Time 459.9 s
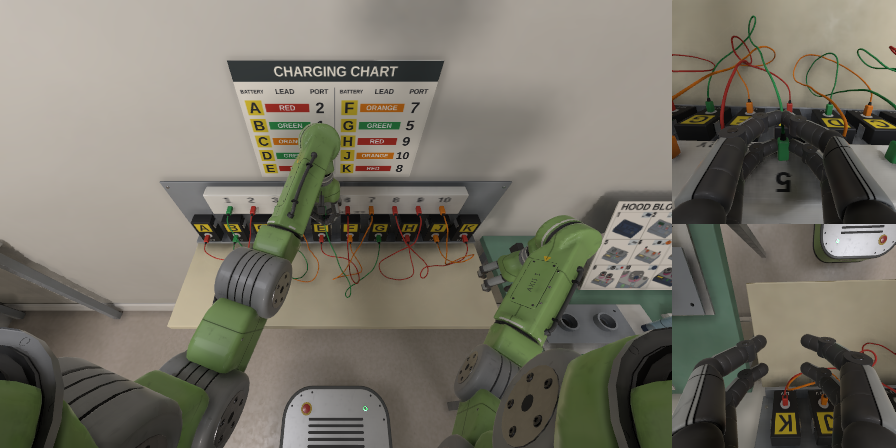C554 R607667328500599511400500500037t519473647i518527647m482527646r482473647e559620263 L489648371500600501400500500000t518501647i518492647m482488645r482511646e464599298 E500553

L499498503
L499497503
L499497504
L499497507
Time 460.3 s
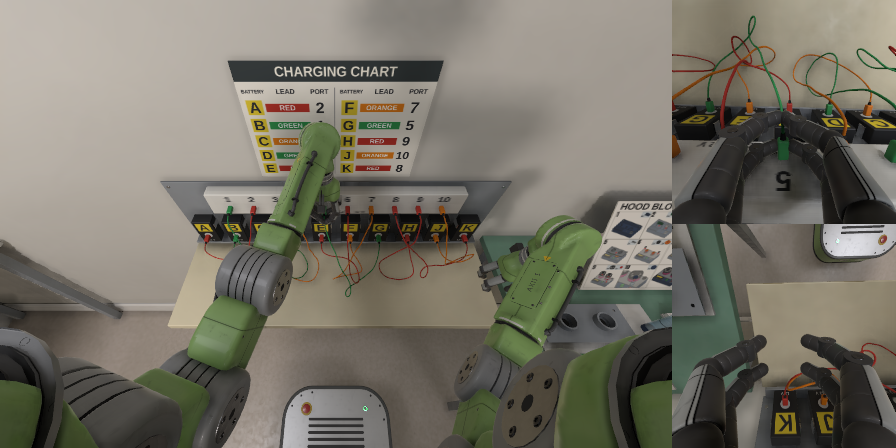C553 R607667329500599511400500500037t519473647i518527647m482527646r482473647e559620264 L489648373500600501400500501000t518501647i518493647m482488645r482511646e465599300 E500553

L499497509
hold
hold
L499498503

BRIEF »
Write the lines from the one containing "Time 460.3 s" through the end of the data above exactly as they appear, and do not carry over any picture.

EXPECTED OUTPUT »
Time 460.3 s
C553 R607667329500599511400500500037t519473647i518527647m482527646r482473647e559620264 L489648373500600501400500501000t518501647i518493647m482488645r482511646e465599300 E500553

L499497509
hold
hold
L499498503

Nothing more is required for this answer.